Tiga Wasiat Rasulullah kepada Sayyidina Ali tentang Akhlak

Sayyidina Ali bin Abi Thalib ialah khalifah yg berasal dari kalangan Bani Hasyim. Ayahnya bernama Abu Thalib bin Abdul Muthalib bin Abdu Manaf, sedangkan ibunya bernama Fathimah binti Asad bin Hasyim bin Abdu Manaf. 
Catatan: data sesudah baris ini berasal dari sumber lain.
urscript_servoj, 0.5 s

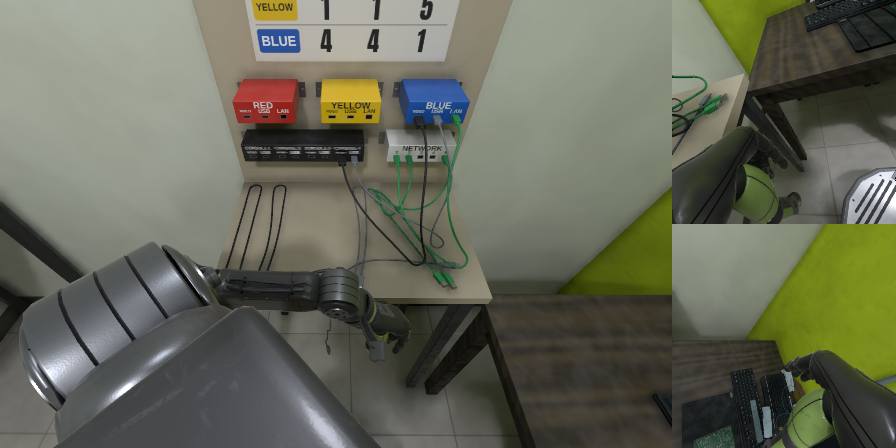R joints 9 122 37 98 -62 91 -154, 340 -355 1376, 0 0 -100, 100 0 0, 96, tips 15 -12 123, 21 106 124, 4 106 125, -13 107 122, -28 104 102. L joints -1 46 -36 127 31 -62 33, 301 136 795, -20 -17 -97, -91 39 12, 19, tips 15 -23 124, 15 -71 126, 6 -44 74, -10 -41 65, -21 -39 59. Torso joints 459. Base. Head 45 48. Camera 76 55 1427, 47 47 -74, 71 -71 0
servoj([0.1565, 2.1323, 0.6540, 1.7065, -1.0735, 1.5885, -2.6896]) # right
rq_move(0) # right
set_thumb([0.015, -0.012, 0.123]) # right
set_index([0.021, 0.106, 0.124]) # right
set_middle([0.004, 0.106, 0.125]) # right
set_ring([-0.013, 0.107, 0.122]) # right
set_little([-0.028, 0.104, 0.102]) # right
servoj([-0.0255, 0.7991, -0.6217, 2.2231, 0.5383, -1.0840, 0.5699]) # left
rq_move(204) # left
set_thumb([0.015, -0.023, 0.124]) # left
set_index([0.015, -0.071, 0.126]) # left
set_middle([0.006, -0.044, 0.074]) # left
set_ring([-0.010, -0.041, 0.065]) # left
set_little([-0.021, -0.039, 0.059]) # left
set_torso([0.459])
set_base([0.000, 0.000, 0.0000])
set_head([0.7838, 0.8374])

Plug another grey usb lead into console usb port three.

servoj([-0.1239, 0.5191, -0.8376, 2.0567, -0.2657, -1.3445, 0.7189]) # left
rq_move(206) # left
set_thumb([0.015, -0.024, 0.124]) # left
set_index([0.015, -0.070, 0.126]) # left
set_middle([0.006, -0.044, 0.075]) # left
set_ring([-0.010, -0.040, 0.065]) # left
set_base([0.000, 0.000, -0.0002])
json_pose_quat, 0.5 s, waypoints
Sejak kecil, Ali telah dirawat Rasulullah SAW, sebab membantu Abu Thalib yg mendapat nikmat besar berupa banyaknya keturunan. Rasulullah merawat Ali di rumahnya, bukan sekedar merawat namun juga memberi pengajaran secara langsung.

Ketika menginjak sepuluh tahun, ia juga bagian dari golongan pertama yg meyakini bahwa Rasulullah menerima wahyu. Dalam Kitab Khulashah Nurul Yaqin jilid kesatu karya Syekh Umar Abdul Jabbar, Ali ialah orang pertama yg beriman dari kalangan anak-anak (shibyan), artinya ia termasuk dari golongan Assabiqunal Awwalun (orang-orang yg beriman di masa awal kenabian).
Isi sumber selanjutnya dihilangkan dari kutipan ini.